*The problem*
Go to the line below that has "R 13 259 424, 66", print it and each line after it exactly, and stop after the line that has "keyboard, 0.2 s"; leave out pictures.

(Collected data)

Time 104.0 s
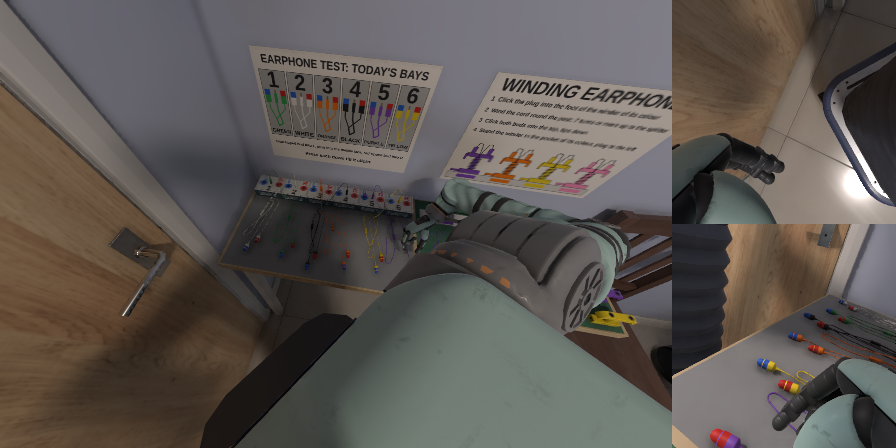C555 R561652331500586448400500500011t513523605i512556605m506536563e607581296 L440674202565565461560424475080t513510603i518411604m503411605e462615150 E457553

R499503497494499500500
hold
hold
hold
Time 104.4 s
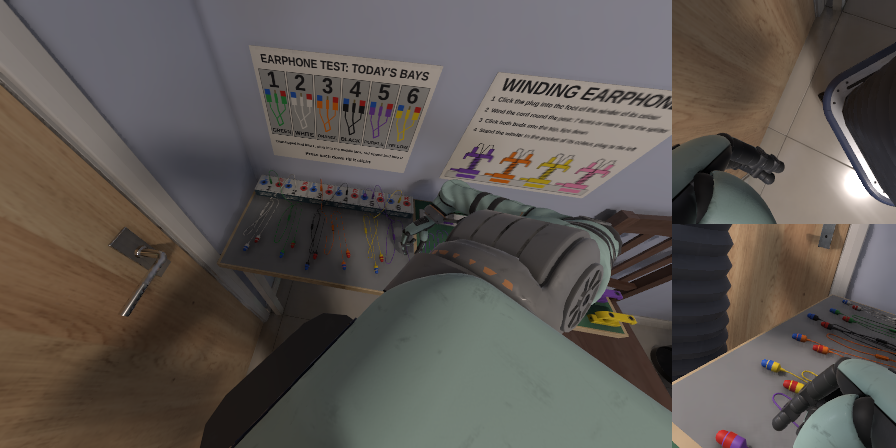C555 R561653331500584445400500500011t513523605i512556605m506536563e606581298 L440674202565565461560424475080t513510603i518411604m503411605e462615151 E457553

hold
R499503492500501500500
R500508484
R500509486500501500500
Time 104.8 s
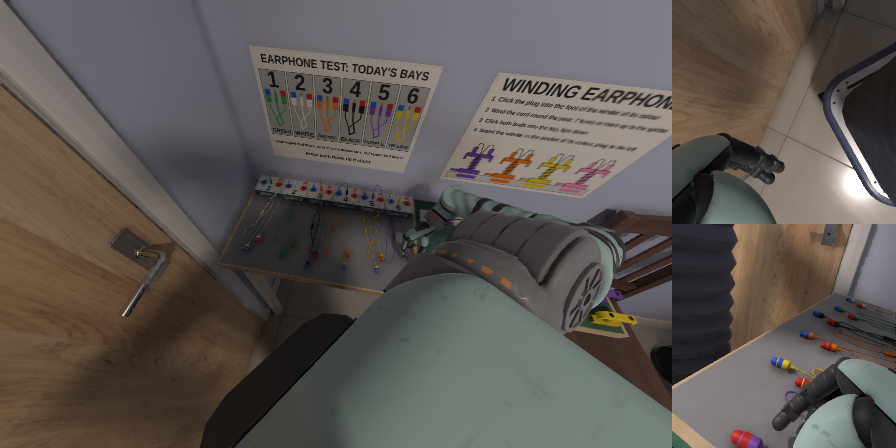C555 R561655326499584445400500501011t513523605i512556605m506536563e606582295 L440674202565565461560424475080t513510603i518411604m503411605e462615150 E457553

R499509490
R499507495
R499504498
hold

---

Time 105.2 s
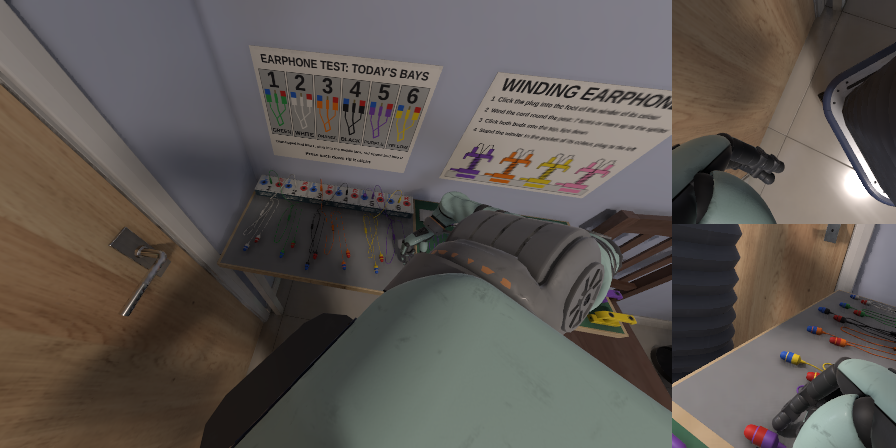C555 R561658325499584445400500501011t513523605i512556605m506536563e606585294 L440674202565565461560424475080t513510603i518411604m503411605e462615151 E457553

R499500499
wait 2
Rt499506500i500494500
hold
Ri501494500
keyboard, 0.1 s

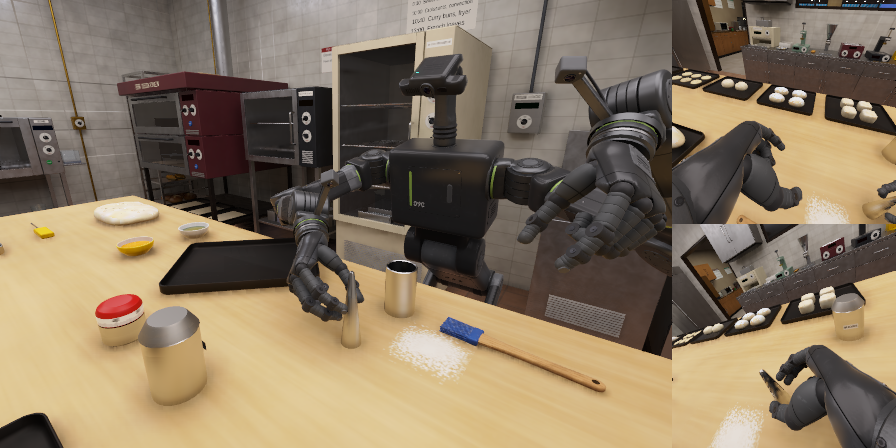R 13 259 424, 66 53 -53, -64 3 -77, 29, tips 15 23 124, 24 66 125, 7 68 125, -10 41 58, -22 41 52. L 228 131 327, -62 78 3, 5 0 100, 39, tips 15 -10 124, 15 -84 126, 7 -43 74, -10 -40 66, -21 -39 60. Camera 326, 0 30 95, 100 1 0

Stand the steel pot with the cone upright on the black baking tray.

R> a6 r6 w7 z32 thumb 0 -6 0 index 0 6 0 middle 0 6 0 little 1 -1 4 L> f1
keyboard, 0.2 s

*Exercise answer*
R 13 259 424, 66 53 -53, -64 3 -77, 29, tips 15 23 124, 24 66 125, 7 68 125, -10 41 58, -22 41 52. L 228 131 327, -62 78 3, 5 0 100, 39, tips 15 -10 124, 15 -84 126, 7 -43 74, -10 -40 66, -21 -39 60. Camera 326, 0 30 95, 100 1 0

Stand the steel pot with the cone upright on the black baking tray.

R> a6 r6 w7 z32 thumb 0 -6 0 index 0 6 0 middle 0 6 0 little 1 -1 4 L> f1
keyboard, 0.2 s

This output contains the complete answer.